That way, people who solve it instantly in their head still get to do it and reap all the benefits — they don’t need to experiment and won’t notice your hints. Meanwhile, those who become stuck have a way to get out of their rut and work towards the solution.
While conceptual difficulty was about requiring you to come up with a new idea, combinatorial difficulty only uses known concepts, but requires applying them to more things at a time.
We can build a pretty standard room with lasers, mirrors and sensors. This is the standard puzzle design for our laser game — nothing new here. But this time, we’ll put in five of each.
Suddenly, there are new facets to the puzzle. You need to figure out which mirror goes with which beam. A mirror intended for one laser can block another one’s beam, making the positioning trickier. You also have to figure out the proper order — if you pick the wrong beam to start with, it can block off your path to reach another mirror.
This is another idea The Witness spells out for us. As I have mentioned in the previous section, puzzles in this game come in sets. The first puzzle in such a set usually teaches something new. The following ones simply provide more. Larger patterns to fill, longer paths to draw, more things to keep in mind.
This approach is much safer than introducing a new concept. There is essentially no danger of the player getting hopelessly stuck. All elements are known quantities and their workings are clear. It’s just a matter of finding the right sequence of moves.
The trap here lies in relying on this approach too much. Since these puzzles introduce nothing new, solving the fourth one in a row can feel like work instead of fun. The game becomes stale and the player disengages. There is also a limit on how far you can push things — put too many moving pieces in your puzzle, and the player will not be able to keep track of them all.
The solution to both problems is to use combinatorial difficulty in moderation. Grow the puzzles only as long as it stays satisfying, then switch to a new idea, or intersperse puzzles based on different ideas to keep things fresh all the time.
Combinatorial difficulty was about the size of the puzzle’s possibility space. Awareness difficulty is about a more literal kind of size: the actual dimensions of the puzzle in time and space.
Let’s say you encounter a room with a laser and three holes in the wall. Aiming the laser at them doesn’t seem to do anything, so you let it go after a while and explore further. Ten minutes later, you find a similar room in a different part of the level. This time, there are three holes and a light sensor, but no laser. This forms a meta-puzzle spanning multiple rooms.
When you read about it, it‘s not exactly rocket science: figure out which hole gives access to the sensor, go to the laser room, aim it correctly, return to the sensor room, done. But it’s not as simple in actual gameplay.
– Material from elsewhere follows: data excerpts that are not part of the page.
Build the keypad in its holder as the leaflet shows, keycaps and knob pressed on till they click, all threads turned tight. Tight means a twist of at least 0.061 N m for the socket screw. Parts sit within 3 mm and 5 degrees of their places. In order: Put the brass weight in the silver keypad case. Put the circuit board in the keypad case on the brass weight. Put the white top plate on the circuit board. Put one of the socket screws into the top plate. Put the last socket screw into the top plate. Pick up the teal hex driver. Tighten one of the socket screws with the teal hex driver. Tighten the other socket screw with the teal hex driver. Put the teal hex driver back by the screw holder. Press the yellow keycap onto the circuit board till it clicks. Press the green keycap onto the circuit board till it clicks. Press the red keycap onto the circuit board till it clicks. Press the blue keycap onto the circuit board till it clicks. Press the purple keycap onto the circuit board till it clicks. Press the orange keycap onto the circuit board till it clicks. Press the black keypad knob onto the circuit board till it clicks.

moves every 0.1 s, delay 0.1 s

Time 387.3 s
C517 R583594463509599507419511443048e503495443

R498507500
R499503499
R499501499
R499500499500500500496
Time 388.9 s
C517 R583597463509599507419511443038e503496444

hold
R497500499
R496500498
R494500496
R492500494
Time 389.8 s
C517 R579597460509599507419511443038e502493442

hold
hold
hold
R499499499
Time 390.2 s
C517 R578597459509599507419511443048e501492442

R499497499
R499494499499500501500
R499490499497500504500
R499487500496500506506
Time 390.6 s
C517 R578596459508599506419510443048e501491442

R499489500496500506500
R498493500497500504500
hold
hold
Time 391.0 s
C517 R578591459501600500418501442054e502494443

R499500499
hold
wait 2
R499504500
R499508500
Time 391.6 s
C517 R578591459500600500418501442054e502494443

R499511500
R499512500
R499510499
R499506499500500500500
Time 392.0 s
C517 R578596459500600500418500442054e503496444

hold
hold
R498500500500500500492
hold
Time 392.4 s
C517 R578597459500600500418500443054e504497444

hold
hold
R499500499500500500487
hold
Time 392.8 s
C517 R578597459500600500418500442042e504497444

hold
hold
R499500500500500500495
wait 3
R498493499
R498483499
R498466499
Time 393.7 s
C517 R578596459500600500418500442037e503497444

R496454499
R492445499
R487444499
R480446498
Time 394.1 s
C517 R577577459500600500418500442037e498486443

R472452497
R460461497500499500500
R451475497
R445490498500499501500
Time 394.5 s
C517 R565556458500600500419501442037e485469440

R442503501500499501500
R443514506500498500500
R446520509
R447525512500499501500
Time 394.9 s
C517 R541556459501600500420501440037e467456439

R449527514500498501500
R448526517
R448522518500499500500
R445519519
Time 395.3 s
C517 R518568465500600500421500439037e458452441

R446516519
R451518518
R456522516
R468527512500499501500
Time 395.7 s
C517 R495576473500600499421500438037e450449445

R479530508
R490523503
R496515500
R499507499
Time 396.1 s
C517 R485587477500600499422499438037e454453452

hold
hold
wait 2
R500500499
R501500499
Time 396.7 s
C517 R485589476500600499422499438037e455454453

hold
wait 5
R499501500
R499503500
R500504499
In between seeing the two rooms, you probably visited ten others, solved five other puzzles, saw three cutscenes and in all likelihood forgot entirely all about the holes you saw fifteen minutes ago. It might have even happened yesterday, if you just started from a saved state. This is where awareness difficulty stems from — remembering the right things at the right time.
This type of puzzle can be satisfying as it gives a greater sense of place to your levels — big, map-spanning puzzles help make a game world into a cohesive whole instead of a series of disconnected challenges.
But there are also some significant dangers here. First, when this type of puzzle fails, it fails hard. The only way out when you miss a crucial clue is to re-explore places you’ve already been to in an effort to stumble onto something. If you don’t know what you’re looking for, it’s just a random walk until you find something that clicks, the canonical “I’m stuck” experience nobody is particularly fond of.
Second, even if you remember all the facts, there is still the issue of backtracking. If the rooms involved in the solution are far removed, solving the puzzle will take a lot of time — time spent going through rooms you already visited. Some players have built up a tolerance for this, while others will rage-quit at the first hint of being required to backtrack.
There are a few approaches to combat this. You can make the rooms taking part in the meta-puzzle memorable and close together. You can limit the backtracking by introducing shortcuts. You can highlight the “interesting” rooms on the player’s map, or even provide a giant arrow pointing them in the right direction. But these are all band-aids that cover up issues.
But there is another solution, one that works by going in the opposite direction: making the meta-puzzle really big, a theme for an entire section of the game. It’s easier to miss a room with three holes in a wall than a big, shiny machine taking up a whole floor, with various inputs, outputs, pipes and valves sprinkled throughout the level. Such an elaborate puzzle pulls a lot of focus and is instantly memorable.
The franchise most famous for having such puzzles is Legend of Zelda. These games are fond of making entire dungeons into one big puzzle, requiring you to turn the level upside down or smash pillars in order to collapse the ceiling.
Perhaps the best-known Zelda dungeon with this feature is the Water Temple from Ocarina of Time. It features valves that let you control the water level within the entire dungeon. Each setting gives you access to previously unreachable passages while blocking off others. Figuring it all out and making your way through is very rewarding.
However, even the Water Temple — the prime example of how to do this type of meta-puzzle right — is polarizing. Some people love it, others hate the backtracking and the slow pace induced by the sheer scope. Nintendo changed their design philosophy in later games, making dungeons with more shortcuts, less backtracking and simpler meta-puzzles — largely due to this problem, one might think.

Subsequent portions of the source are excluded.